Johnson, who also had winning goal in USC’s 1-0 semifinal win over Georgetown on Friday, was wide open in front of the net when Leah Pruitt took a pass up the left sideline, beat defender Easther Mayi Kith, and delivered a perfect cross. Johnson simply rolled the ball into the goal to the right of goalkeeper Rylee Foster.
Johnson, selected the College Cup’s most outstanding offensive player, scored again off an assist from Nicole Molen in the 87th minute.
“Having an injury like an ACL injury is not fun,” Johnson said. “I knew this team was going to be special so I worked really hard to come back. I wanted to get the national championship. I knew we could do it.”

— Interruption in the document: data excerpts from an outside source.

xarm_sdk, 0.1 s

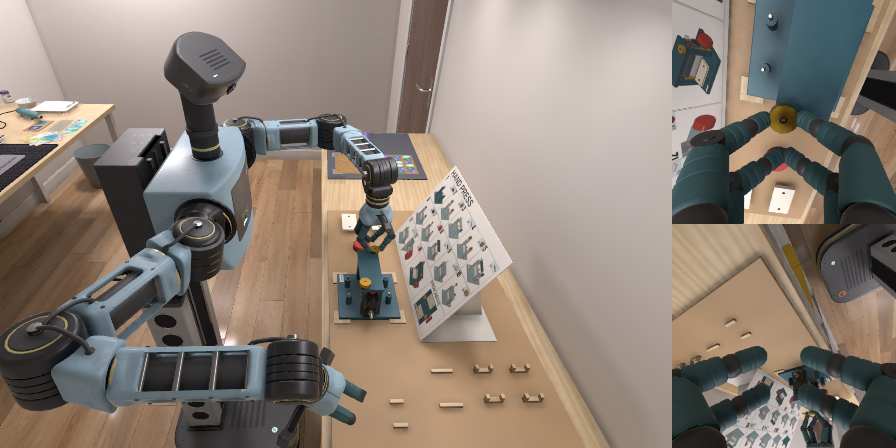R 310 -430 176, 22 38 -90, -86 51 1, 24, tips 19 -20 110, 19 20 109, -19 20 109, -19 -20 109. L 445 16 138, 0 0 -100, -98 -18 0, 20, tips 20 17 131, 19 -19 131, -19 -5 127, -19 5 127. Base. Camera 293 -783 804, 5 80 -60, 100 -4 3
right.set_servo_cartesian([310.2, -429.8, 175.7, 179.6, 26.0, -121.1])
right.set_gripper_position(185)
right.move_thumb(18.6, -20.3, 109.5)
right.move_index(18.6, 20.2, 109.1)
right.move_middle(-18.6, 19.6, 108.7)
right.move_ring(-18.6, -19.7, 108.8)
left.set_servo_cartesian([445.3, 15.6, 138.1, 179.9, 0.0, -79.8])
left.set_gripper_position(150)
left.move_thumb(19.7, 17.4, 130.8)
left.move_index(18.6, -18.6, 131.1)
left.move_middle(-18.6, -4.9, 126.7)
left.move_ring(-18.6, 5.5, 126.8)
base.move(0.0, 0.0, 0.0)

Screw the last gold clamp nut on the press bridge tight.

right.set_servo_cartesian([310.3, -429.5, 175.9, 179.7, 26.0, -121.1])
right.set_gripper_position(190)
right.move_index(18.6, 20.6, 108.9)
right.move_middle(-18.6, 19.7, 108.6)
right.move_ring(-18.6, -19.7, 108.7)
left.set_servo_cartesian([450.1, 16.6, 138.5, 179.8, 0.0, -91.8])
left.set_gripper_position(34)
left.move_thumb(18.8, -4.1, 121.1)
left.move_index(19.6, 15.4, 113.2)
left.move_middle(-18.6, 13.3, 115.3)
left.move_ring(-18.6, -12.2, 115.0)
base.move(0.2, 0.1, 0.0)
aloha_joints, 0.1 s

“To have the weekend she had is more than fitting,” McAlpine said. “Absolutely unbelievable.”
The Trojans got on the board in the second minute after Julia Bingham directed a corner kick to the top of the penalty box, where Savannah Levin headed the ball forward to Andrews, whose header from 5 yards eluded Foster.

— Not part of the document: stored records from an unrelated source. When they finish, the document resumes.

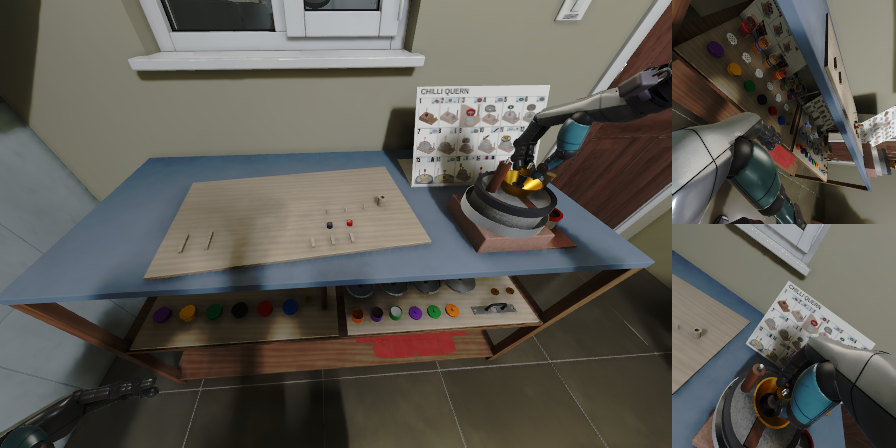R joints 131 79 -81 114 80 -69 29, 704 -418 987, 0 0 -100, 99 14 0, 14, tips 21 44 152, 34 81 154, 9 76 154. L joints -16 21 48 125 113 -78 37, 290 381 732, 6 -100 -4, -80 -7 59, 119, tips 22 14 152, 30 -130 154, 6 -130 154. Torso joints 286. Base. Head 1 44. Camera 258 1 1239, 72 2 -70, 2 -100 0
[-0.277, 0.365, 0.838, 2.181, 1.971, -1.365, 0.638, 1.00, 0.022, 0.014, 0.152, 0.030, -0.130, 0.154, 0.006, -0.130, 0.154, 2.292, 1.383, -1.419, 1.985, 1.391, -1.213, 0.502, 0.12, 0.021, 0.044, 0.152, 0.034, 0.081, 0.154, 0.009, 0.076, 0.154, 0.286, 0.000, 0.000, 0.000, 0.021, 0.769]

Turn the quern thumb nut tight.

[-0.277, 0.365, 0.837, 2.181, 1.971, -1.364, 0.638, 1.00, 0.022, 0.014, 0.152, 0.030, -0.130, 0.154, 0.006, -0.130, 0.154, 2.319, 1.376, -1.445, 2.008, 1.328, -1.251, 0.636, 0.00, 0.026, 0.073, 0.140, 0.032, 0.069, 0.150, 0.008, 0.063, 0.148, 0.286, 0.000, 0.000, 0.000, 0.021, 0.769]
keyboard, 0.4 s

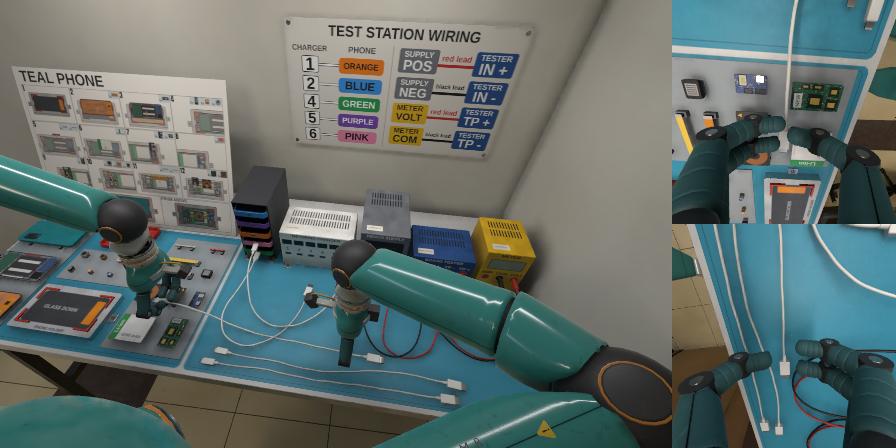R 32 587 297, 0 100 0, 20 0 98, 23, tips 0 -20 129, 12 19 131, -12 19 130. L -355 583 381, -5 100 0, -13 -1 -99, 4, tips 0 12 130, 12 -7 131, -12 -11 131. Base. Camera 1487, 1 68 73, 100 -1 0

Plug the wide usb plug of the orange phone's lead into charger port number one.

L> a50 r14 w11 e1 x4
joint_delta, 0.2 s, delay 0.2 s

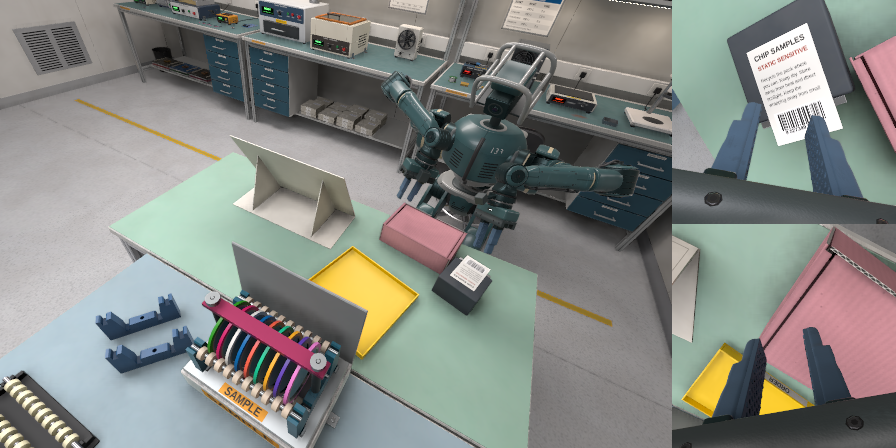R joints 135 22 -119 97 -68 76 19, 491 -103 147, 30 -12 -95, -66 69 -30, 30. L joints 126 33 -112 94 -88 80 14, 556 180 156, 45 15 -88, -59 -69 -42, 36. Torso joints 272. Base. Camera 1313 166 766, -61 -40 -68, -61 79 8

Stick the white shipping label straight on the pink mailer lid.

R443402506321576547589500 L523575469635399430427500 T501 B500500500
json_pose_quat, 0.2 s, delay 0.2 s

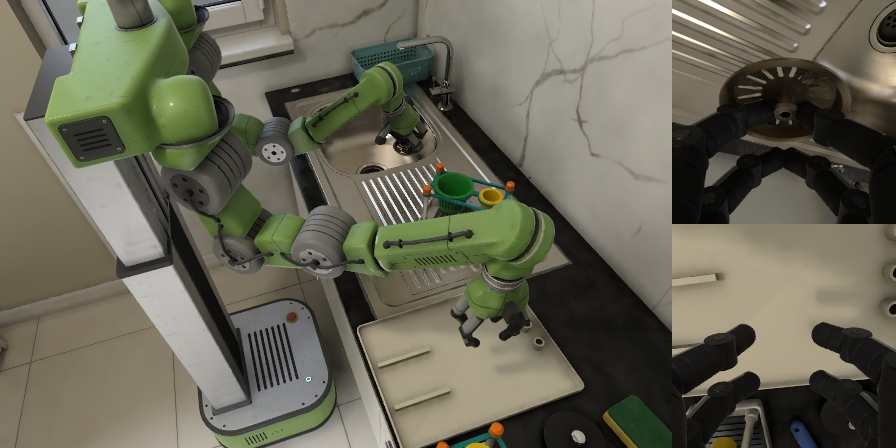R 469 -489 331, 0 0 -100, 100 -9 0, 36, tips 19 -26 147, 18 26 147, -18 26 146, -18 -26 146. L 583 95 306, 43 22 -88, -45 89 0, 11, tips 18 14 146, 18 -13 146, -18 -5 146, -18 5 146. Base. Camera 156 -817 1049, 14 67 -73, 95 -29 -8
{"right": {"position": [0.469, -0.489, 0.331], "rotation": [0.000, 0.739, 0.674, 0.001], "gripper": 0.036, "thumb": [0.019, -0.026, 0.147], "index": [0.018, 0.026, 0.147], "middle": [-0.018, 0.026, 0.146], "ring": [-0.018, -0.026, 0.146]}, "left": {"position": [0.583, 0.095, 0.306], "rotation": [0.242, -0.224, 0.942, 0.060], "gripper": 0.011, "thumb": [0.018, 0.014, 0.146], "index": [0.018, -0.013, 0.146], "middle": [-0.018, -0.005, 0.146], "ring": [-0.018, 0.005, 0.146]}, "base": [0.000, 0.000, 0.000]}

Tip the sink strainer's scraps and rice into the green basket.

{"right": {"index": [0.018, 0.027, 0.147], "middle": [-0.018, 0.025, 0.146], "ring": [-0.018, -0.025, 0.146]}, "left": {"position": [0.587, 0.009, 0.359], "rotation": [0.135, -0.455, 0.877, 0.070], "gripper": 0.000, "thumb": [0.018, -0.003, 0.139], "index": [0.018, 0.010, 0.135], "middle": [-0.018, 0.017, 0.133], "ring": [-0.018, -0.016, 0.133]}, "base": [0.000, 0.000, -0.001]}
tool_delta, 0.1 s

West Virginia’s Ashley Lawrence, a member of the 2016 Canadian Olympic team, tied it at 1 in the 66th minute when she ripped a shot from the top left corner of the penalty box just inside the near post.
The Mountaineers kept the pressure on goalkeeper Sammy Jo Prudhomme and the Trojans’ defense most of the afternoon.
“Sometimes the ball just doesn’t go to the back of the net,” Izzy-Brown said. “I thought we should have had three or four (goals). Lots of credit to Sammy.”
The Trojans joined North Carolina (21 titles), Notre Dame (3) and Portland (3) as the only multiple winners of the College Cup.
USC won its 126th national team title on the same day its men’s water polo team lost 10-8 to Cal in the NCAA final just 45 miles away in Berkeley, California.
West Virginia, in its first College Cup final, was hoping to claim its first NCAA title in any sport besides its co-ed rifle team, which has won 18 national titles.